Refugee riot in 1980 gives glimpse of Clinton in crisis

October 19, 1992|By Mark Matthews | Mark Matthews,Washington Bureau

WASHINGTON -- It was the biggest crisis of Bill Clinton's first term and the most violent of his career:

Hundreds of angry Cuban refugees, breaking out of Arkansas's sprawling Fort Chaffee army reservation in 1980, attacked state police and National Guardsmen with broken pieces of sidewalk and even live snakes before being driven back inside by batons and buckshot, where full-scale rioting and burning ensued.

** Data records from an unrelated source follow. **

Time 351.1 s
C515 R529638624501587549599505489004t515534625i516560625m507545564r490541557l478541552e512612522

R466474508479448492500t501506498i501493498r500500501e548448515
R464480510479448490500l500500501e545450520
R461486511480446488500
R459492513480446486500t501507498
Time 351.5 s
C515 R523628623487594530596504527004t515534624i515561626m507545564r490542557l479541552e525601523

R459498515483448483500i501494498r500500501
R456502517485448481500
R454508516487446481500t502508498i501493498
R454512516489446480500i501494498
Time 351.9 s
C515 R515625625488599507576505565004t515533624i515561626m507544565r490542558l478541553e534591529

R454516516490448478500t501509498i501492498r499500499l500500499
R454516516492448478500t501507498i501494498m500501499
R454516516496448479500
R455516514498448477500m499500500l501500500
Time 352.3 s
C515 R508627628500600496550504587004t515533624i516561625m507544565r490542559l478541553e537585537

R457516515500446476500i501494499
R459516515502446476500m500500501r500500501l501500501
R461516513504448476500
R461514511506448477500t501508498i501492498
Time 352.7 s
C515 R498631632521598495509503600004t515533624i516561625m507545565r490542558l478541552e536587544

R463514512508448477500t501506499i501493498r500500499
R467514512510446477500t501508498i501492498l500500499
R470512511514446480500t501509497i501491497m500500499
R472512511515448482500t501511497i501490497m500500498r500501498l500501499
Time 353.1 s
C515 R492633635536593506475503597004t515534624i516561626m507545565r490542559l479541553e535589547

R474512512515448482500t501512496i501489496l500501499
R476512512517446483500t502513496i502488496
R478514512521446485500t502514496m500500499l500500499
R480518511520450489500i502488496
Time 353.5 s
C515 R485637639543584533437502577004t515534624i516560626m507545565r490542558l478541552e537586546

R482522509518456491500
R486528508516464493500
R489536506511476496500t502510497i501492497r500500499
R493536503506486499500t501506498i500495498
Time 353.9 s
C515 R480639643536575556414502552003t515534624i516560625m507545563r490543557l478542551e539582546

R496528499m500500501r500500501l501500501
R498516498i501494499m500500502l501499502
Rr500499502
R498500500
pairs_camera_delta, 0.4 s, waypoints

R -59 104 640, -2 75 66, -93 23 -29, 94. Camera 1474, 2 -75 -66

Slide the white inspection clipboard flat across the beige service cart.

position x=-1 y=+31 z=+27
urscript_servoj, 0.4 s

Vastly outnumbered police, meanwhile, kept a worried watch on an inflamed local populace ready to defend family and property with all the guns and ammunition at hand.

Mr. Clinton went to the scene by helicopter, got briefed, backed the use by the state police of deadly force and authorized additional manpower. He demanded more military assistance from the White House and, after President Jimmy Carter dispatched an aide to Arkansas, announced a federal pledge for improved base security and worked to ease area residents' fears.

His quick and calm response, as recounted by state police and National Guard officials, failed to prevent the Cuban refugee issue from becoming an overall political disaster for Mr. Clinton, contributing to his defeat in 1980.

But it offers a clue to how the Arkansas governor, untested in national security, would function in a crisis as commander-in-chief: comfortable with using force and willing to give wide latitude to trusted commanders on the ground.

Mr. Clinton's capacity to command and lead in an emergency remains one of the biggest uncertainties as he stands poised, if polls are correct, to win the White House 15 days from now.

Fueling voter doubts in his closing statement during Thursday night's debate, President Bush urged viewers to imagine a sudden world or national crisis and asked, "Who has the perseverance, the character, the integrity, the maturity to get the job done?"

Crisis management

Mr. Clinton has obscured the image of a draft-avoiding opponent of the Vietnam War by backing Mr. Bush's crisis-management decisions during and after the war with Iraq and assuming a more forceful posture than the president's in protecting Muslims brutalized by Serbs in Bosnia-Herzegovina.

Asked in an Aug. 10 interview how he would decide whether to put American men and women in harm's way, Mr. Clinton pointed to the Fort Chaffee experience and to his willingness to allow guardsmen to train for potential conflict in Central America.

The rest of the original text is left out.